Obamacare Choices: Weighing Your Healthcare Options Under new healthcare reform, your number of employees will have a big impact on coverage costs. Here's how one entrepreneur is weighing his options and what this means for your business.
By Don Fornes Edited by Dan Bova
Opinions expressed by Entrepreneur contributors are their own.
This is the second of a two-part series about the impact of health care reform on a Texas-based small business, Software Advice, and how the CEO, Don Fornes, plans to keep providing quality benefits while controlling costs.
In my first post, "Health-Care Case Study: One CEO's Take on Obamacare," I discussed how healthcare will change dramatically in 2014 due to the Affordable Care Act (ACA). Now, I'll talk about one of the things my business is considering doing in response.
Whether or not my business will be classified as a large group or a small group has a big impact on ACA requirements and health-care coverage costs. Yet a pending Texas State Senate bill leaves us uncertain as to how we'll be classified. If we remain a large group -- and are therefore not subject to community rating -- we'll stick with our current health insurance coverage. If we're classified as a small group, our costs would increase 30 to 40 percent due to community rating and we may consider self-funding.
You are probably familiar with a fully-insured plan, which is what my company currently has through Blue Cross and Blue Shield of Texas (BCBSTX). We pay premiums to BCBSTX, and they pay our employees' health care claims. Both the benefits and the premium per employee are fixed for the year, regardless of the volume of claims filed.
Under a self-funded plan, our company would pay these claims -- partially funded by deductions from employees' paychecks. We'd be assuming more risk, but if our employees incur fewer health-care costs, the company would keep the difference. And we'd get to choose what coverage our plan would offer, how much to charge employees for premiums and how high to set copays and deductibles.
Paying health care claims is a complex burden. Under our fully-insured plan, our insurer handles the administration, which is built into our premiums. Under self-funding, we'd have three options:
- Administer the plan ourselves. This is only recommended for large firms with the necessary resources and expertise. We can't take this option.
- Elect Administrative Services Only (ASO) from a carrier like BCBSTX. They'd handle claims administration, and we'd cut them a check to pay the claims, plus a yearly administration fee.
- Hire a Third Party Administrator (TPA). The TPA would administer the claims and we'd reimburse them as well as pay them an administration fee.
We'd prefer option number two, since we'd gain access to the carrier's broad provider network, but many ASO offerings are limited to companies with at least 100 employees. So that might leave us having to pursue a TPA option and "rent" a carrier's network.
We'd then have to forecast our expected annual claims amount. This is largely determined by the claims history for all employees: Costs in previous years provide an idea of what costs will be for the year ahead. And we'd budget for 125 percent of this amount to cover worst-case scenarios.
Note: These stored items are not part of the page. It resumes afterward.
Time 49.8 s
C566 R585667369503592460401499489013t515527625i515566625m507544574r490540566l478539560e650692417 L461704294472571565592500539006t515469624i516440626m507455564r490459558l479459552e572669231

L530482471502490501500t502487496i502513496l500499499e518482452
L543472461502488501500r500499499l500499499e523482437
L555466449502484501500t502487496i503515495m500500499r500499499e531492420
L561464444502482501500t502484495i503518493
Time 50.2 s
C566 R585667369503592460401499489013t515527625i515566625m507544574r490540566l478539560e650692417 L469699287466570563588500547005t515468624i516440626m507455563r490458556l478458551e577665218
I already learned my lesson when it comes to worst-case scenarios. In 2012, I racked up $40,000 in health care claims when I crashed my road bike. No matter how well we budget, there's always the risk that an employee will have a catastrophic accident or illness.
That's where stop-loss insurance comes in. It is purchased from a carrier, or provided, under ASO, to provide a safety net for employers. We'd set liability limits -- the maximum amount per month or year our company would pay -- at both an individual and a company-wide level. The stop-loss carrier would reimburse us for everything exceeding these limits.
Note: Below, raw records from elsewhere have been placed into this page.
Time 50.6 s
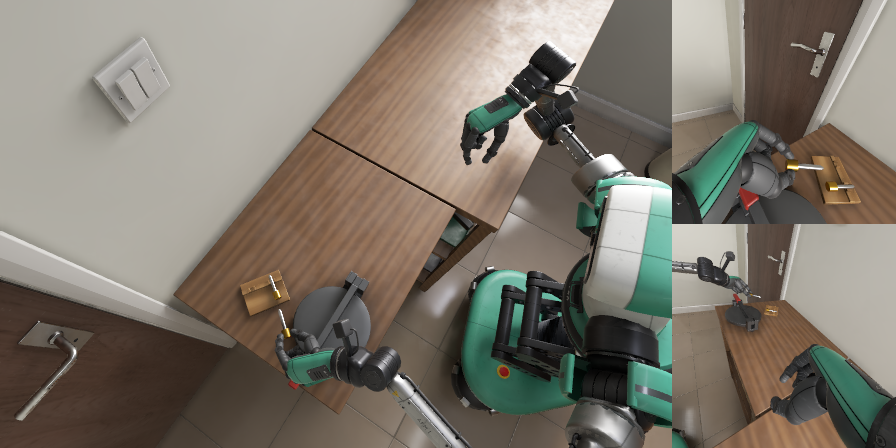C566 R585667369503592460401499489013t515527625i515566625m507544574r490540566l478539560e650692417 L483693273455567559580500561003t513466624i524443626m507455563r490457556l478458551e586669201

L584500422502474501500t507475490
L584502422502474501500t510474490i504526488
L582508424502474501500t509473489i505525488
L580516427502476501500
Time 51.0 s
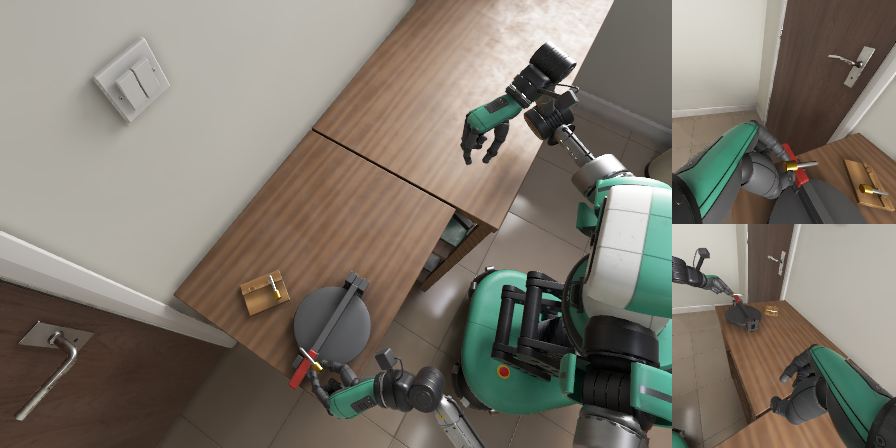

No fully-insured plan is as flexible as a self-funded plan, in which I can choose types of coverage and set costs. If premiums are paid into an interest-bearing account, I could even make a slight return on investment during months when we take in more than we pay out.
With a fully-insured plan, I pay taxes on premiums. With self-funding, I wouldn't. There are taxes on stop-loss coverage, but they're a fraction of the fully-insured cost. We'd still save about two percent each year.
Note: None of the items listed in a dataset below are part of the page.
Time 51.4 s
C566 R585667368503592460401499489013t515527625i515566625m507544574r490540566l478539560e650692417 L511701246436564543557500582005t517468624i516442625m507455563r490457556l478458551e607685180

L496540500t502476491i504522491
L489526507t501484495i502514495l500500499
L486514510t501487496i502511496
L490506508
That said, self-funding means assuming a lot of risk. There's no way to fully predict claims costs. True, stop-loss insurance can help cover me in worst-case scenarios. But its cost will go up after such incidents, and it may be hard to switch carriers or go back to a fully-insured plan without paying higher prices.
If any legal action is brought against my self-funded plan, my company's assets are also on the line. A carrier or TPA can help us stay legally compliant, but it's a potential risk.
A high-quality provider network may also be harder to get. Insurance carriers like BCBSTX have the best and cheapest access to providers. But we may not meet the size requirements for ASO. And TPAs typically don't have access to the same quality or quantity of providers that carrier networks do -- at least, not for the same price. That means my employees might lose access to, or pay more for, the doctors and clinics they prefer.
The bottom line: There are many factors to consider when it comes to self-funded insurance plans -- most of which will depend on what size group we are. The rest will come down to weighing the pros and cons and running the numbers.